The feminist clearing of Mary’s name misses crucial realities of repentance, absolution, and the Christian life. The old story of Mary as a former prostitute who gave up a life of sin for a new life of righteousness did not make Mary an “evil sex pervert.” It helped Christians for millennia understand and rejoice in what it means to repent and receive Christ’s forgiveness.
Dvorak’s statement that Mary Magdalene’s story is the story of modern women everywhere is true—just not in the way she thinks it is. Bowe may think that the old Mary narrative left modern women without a New Testament woman to identify with; but as a repentant sinner, was she not already one of the most identifiable figures in the New Testament? All modern women suffer the consequences of the Fall and battle sin throughout their lives. All Christian women—all Christian women and men—are by definition “repentant sinners.” Regardless of its factual accuracy, Gregory’s interpretation of Mary’s story revealed truths about the Christian life that the new gender-driven agenda seems sadly unable to grasp.

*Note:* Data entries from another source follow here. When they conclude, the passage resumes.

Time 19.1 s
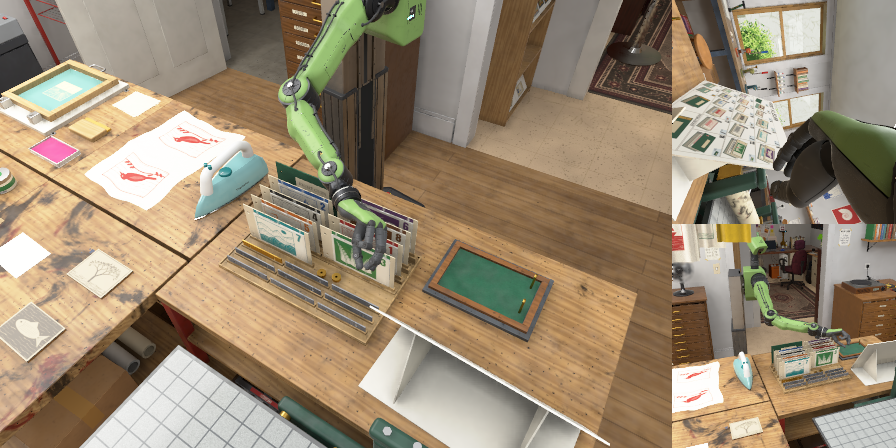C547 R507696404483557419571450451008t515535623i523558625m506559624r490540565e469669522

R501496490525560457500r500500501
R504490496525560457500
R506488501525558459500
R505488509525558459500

What is certain is that Mary Magdalene, whether she was a repentant prostitute or purely an example of extraordinary faith, did not leave behind a legacy that encourages bashing male church leaders, criticizing church tradition, or lobbying for gender equality. She left an example of how to live a life of faith, relying on Christ’s mercy and rejoicing in his Gospel. So on Mary Magdalene’s feast day, let’s not turn the saint into a poster child for feminism or women’s ordination. Rather, let us give thanks to God for using her throughout church history to teach Christians the meaning of repentance and forgiveness and for raising her up as a faithful role model for all Christian women—and men.
Ramona V. Tausz is a junior fellow at First Things.